一陣急促的腳步聲走近,是鬱愷和米雪,鬱愷對安玲點點頭算是打過招呼,他拍拍夏星的肩膀安慰她不會有事的。
“夏星,沐溪風還是被你害成這樣。”米雪對她嘖嘖搖頭,她的諷刺令夏星一下停止了哭泣。
“米雪,你閉嘴!”安玲盯著她,雖然她這個時候根本沒心事跟她鬥嘴。
而米雪也識趣的閉上了嘴,安玲走去自動售賣機準備買幾杯咖啡,藍朵兒坐在夏星旁邊輕輕拍著她的背。
“夫人,您慢點。
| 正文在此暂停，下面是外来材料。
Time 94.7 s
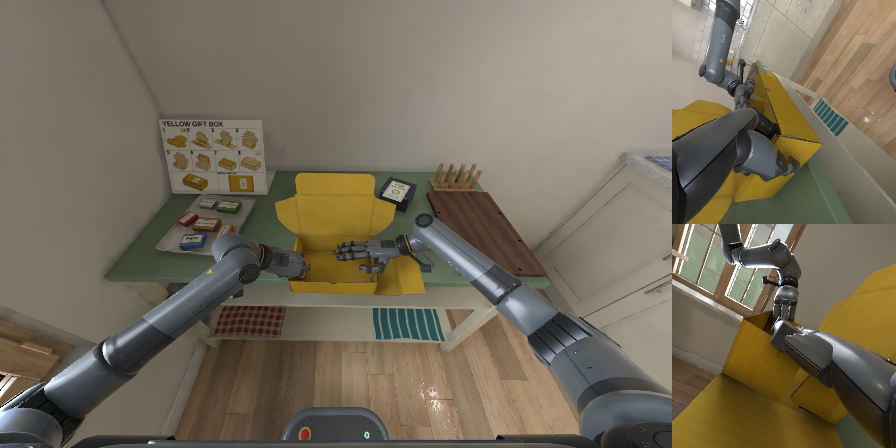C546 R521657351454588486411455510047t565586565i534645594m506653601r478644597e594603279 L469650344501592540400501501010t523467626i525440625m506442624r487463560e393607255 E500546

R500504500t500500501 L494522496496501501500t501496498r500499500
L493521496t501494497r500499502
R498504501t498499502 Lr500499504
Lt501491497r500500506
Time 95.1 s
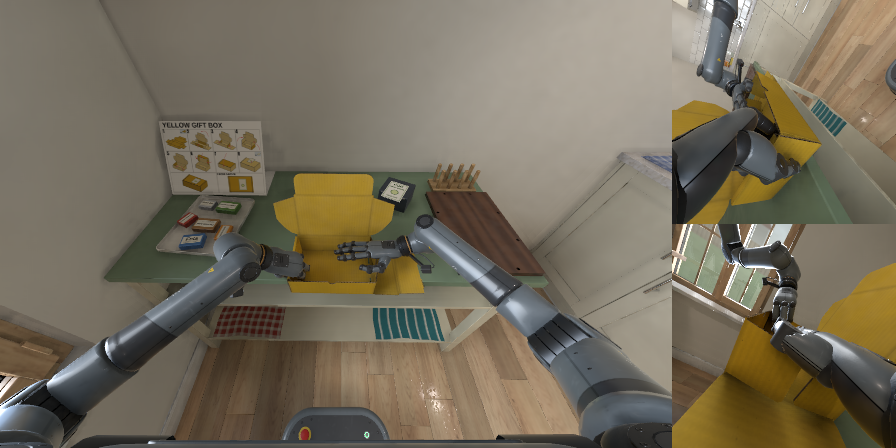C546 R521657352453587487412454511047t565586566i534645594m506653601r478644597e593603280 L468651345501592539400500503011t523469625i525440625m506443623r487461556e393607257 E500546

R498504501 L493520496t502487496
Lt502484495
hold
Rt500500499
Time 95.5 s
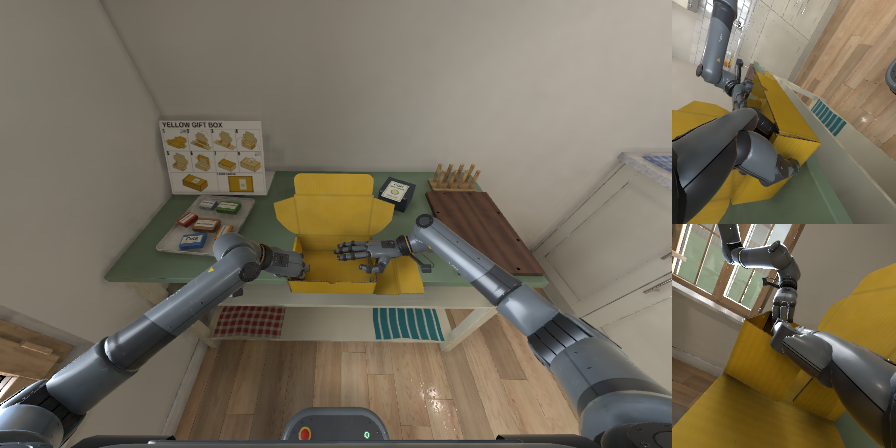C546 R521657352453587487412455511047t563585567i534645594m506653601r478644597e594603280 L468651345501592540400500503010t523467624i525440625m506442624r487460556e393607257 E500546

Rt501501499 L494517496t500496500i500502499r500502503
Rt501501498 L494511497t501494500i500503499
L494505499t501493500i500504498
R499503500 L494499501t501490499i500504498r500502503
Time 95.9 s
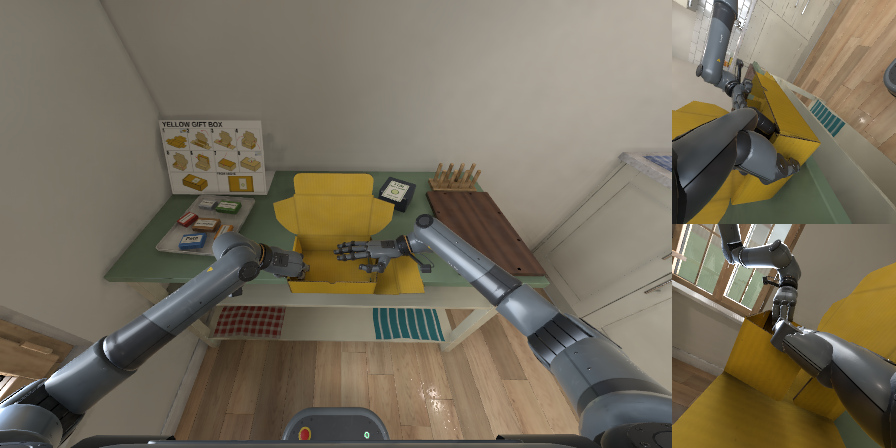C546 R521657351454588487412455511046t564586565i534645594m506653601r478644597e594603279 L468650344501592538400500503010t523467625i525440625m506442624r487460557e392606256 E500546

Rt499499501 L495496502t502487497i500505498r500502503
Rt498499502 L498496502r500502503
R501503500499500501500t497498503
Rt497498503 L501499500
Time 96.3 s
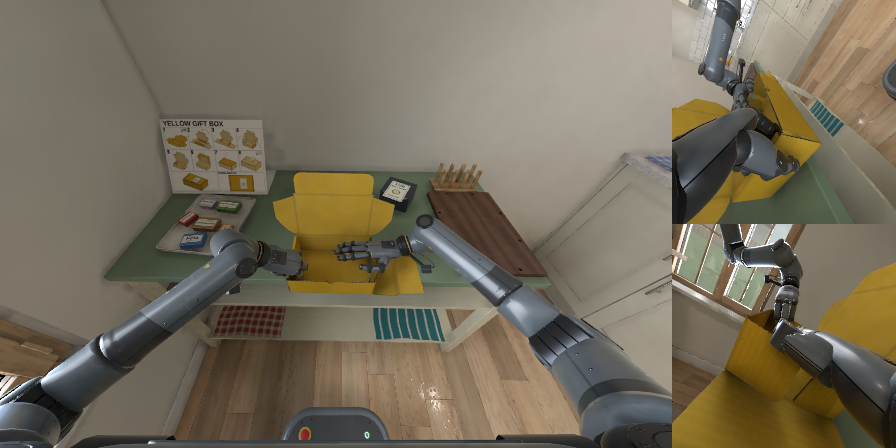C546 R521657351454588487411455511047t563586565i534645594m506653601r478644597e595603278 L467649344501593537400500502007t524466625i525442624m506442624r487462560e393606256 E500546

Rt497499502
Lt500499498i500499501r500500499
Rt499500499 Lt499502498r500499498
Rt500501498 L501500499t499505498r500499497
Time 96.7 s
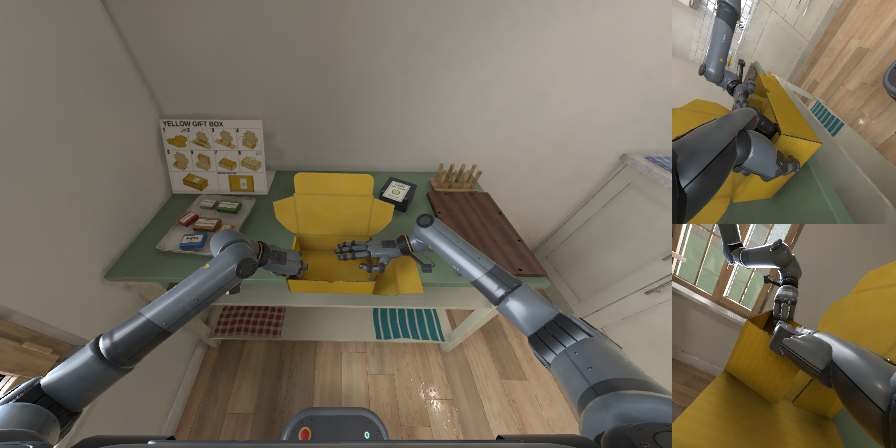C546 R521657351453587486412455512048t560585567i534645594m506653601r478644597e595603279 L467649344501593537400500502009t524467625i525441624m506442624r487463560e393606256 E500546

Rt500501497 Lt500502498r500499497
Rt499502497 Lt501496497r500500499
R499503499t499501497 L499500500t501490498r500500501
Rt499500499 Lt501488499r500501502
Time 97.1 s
”
安靜的走廊突然響起忙亂的腳步聲,那高跟鞋與地板摩擦的聲音刺耳的讓人的心都有點抖,聽得出來人很慌亂。
夏星已經猜到了來人是誰,她微微側過頭抹了抹臉上的眼淚,剛要抬起頭的時候。
“啪。”一個耳光在她臉上響了個清脆。
“又是你,溪風每一次遇到你都不會有好事。”羅嫻氣得失去平時優雅的氣質,憤怒使得她身體在微微顫抖。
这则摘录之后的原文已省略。